For predicting stock movement, investors have used a variety of approaches, from fundamental analysis of financial statements to technical analysis of price charts. The unpredictability and large number of variables involved make it very difficult to make consistent, reliable predictions. Introducing machine learning into the financial market has caused a great shift. With machine learning, you can make more accurate predictions because it can process and analyze very large amounts of data. Our machine learning model can identify patterns and trends from historical data that are not immediately apparent to humans.
Deep learning algorithms, such as CNNs, convolutional neural networks, are one of the most important applications of machine learning. They are specifically designed to process and analyze image data, which makes them ideal for interpreting graphical representations like candlestick charts, which are commonly used in financial markets. Candlestick charts provide a visual representation of stock price movement over time in financial markets. These CNNs can be used to analyze these charts and detect price patterns that can help predict future market behavior.
We will explore how deep learning techniques, including CNNs and candlestick charts analysis, can help us improve stock market predictions in this article. In the article, we will discuss how these two techniques will be combined to maximize the strengths of each. Candlestick charts provide detailed time-specific data and the ability to identify patterns in CNNs. By the end of this article, we will have a better understanding of how to forecast stock movements using this approach.

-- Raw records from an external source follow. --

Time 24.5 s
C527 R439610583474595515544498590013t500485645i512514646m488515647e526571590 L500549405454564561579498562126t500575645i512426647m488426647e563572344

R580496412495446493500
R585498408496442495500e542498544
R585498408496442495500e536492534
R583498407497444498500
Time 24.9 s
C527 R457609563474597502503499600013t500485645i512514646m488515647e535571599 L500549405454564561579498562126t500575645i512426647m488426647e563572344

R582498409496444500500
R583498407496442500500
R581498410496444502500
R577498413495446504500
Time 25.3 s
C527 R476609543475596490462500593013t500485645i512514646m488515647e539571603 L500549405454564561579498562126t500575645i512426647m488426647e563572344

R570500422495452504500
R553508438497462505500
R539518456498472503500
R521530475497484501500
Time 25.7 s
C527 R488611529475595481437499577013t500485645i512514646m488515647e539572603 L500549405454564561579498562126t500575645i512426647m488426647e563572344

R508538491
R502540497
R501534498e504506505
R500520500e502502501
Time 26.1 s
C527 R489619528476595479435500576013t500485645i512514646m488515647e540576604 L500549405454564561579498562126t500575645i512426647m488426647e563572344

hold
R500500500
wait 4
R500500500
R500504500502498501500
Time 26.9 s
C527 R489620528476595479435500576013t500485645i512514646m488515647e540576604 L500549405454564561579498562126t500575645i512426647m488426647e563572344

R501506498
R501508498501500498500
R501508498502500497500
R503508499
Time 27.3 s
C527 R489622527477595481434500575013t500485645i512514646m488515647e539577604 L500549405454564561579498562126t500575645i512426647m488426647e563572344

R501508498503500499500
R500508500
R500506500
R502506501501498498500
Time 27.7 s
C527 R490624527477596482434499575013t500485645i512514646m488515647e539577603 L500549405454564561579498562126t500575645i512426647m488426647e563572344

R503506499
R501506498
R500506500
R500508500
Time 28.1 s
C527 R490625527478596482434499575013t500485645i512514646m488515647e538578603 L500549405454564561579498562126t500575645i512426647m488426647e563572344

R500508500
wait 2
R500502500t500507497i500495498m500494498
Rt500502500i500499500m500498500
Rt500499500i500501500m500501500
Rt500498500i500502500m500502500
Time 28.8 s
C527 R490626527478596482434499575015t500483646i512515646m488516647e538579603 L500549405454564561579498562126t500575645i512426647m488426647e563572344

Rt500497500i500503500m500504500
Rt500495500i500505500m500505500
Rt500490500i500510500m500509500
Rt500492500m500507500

Background and Literature Review
Stock Market Prediction Challenges
According to the efficient market hypothesis, stock prices fully reflect all available information, making it nearly impossible for investors to consistently achieve higher returns than the market through stock selection or market timing. Because of this, any new information is quickly incorporated into stock price, and so any attempt to forecast stock movement is flawed unless it is based on information not yet available to all traders. It creates a very significant challenge for those who attempt to forecast stock price, and suggests that higher returns can only be accomplished by taking additional risks.
Previous Approaches
Stock market predictions have been made using various methods over the years. A neural network, specifically the back-propagation method, was used in earlier approaches. The technique, which dates back to the 1990s, involves adjusting the weights of a neural network’s connections to minimize prediction errors. Data from a randomly selected German stock market was used with the back-propagation method to predict stock prices in one study. In spite of its promise, this approach was limited by computational resources at the time and simple models.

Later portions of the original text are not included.